How a Top Criminal Justice Group Backs Reform Efforts Across the U.S.
Since its founding roughly five years ago, Civil Rights Corps (CRC) has hit the federal courts fast, hard and frequently to challenge the inhumane and potentially unconstitutional treatment of arrested and incarcerated people. But while it’s most famous for its work in the court system, that work is just part of CRC’s overall goal to “shift power to individuals and communities that are directly impacted by the criminal legal system,” in the words of Development Manager Erica Thurman.
Those efforts include public education through social media, podcasts and a vibrant media outreach program, funneling money and other support to local groups through its newly reorganized re-grant program, and even getting the arts involved. Since 2019, Civil Rights Corps has provided $7,500 yearly stipends to a selected poet-in-residence and visual artist-in-residence to “produce urgent and vivid works that communicate the humanity of our clients and others like them.” The group’s 2021 fellows will be announced later this month.
CRC has also ventured into lawmaking, with a model Pretrial Release and Detention Act, which “sets out a framework for a pretrial system that does not rely on money, that does not rely on algorithmic risk assessment, but that really maximizes pretrial liberty for the folks who are being put through the criminal legal system,” said Director of Policy Thea Sebastian in a Feb. 1 article for Arnold Ventures.
An expanding reach
Civil Rights Corps attorneys have certainly made their mark in state criminal justice systems. By partnering with other national organizations including the ACLU, Black Lives Matter and Advancement Project, and with local organizations including Michigan Liberation, the Texas Jail Project and Life After Release in Maryland, Civil Rights Corps attorneys have fought in court for arrested and incarcerated people across the country—including a recent wave of lawsuits attempting to force municipalities to release jailed and imprisoned people to protect them from the novel coronavirus.
Both before and since the beginning of the pandemic, CRC attorneys have been in court attempting to force reforms across four main areas: cash bail, the criminalization of poverty, taking on prosecutors and other issues within legal systems, and fighting to insure that indigent people accused of crimes receive the defense they're entitled to. Or, as the NFL said in a 2019 release announcing its Social Justice Grants, “Civil Rights Corps are leaders in landmark litigation and high-impact advocacy that empowers communities to change the unjust legal system.”

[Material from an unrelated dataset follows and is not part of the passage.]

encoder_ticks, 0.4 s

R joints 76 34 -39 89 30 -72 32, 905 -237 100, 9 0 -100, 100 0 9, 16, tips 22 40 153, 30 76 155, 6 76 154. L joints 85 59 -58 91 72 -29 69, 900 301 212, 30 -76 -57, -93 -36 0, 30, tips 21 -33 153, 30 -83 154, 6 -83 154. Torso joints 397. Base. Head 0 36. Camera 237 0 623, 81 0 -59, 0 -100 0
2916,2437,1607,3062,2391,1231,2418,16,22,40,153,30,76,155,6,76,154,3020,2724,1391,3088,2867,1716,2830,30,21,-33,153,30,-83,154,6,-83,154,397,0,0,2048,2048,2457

The organization’s work, and its wins, have attracted significant financial support. From its founding, Civil Rights Corps was supported by funders including the Sandler Foundation, the Chan Zuckerberg Initiative and the Open Philanthropy Project. In 2019 alone, CRC received more than $2.3 million in grants, most of which came from the Silicon Valley Foundation.
That support, Thurman told Blue Tent, extends to her organization’s work supporting local partners. Thurman, who took on the task of expanding the re-grant program in August, said, “thankfully, a good number of funders directly support that work. And if they don’t directly financially support it, [they] are really supportive of it.”
Donors also ask Thurman what local organizations should receive their support, which really helps with the “sustainability component” that Civil Rights Corps is trying to help its local partners achieve.
A range of supports
To help build that sustainability, Thurman said that in addition to funds, Civil Rights Corps offers what she calls “more of the technical assistance component,” including providing support with communication, development and operations, with a renewed focus on organizations led by Black, brown, and other directly impacted individuals.
Another spokesperson, Communications Manager Aaron Zeiler, explained that Civil Rights Corps has been re-granting funds since about 2018, but before Thurman came on board to manage the program, “it was very limited and managed on a case-by-case basis.
“Erica really made it into a whole program,” he said, adding that the organization hasn’t yet publicized it beyond their organizational newsletter because of the COVID-19 pandemic.
The program does seem to be gearing up. Zeiler told Blue Tent that the fall cycle included $365,000 to organizations including the Texas Jail Project and Life After Release. He added that Civil Rights Corps is getting ready for its 2021 re-grant cycle and that while the program is currently by invitation only, “we are looking forward to opening it to more groups in the future.”
The re-grant program will also facilitate CRC’s work challenging the legal system in court. Just as Michigan Liberation was “instrumental” in making it possible for the Advancement Project and Civil Rights Corps to file suit seeking to release medically vulnerable people from the Oakland County, Michigan jail, Thurman said that by deepening relationships with its local partners through the re-grant program, “we can really have an ear to the community’s needs.”
She says, “That’s part of what we hope comes from these relationships, for us to be informed” about where Civil Rights Corps needs to take up the fight for criminal-justice-impacted people next.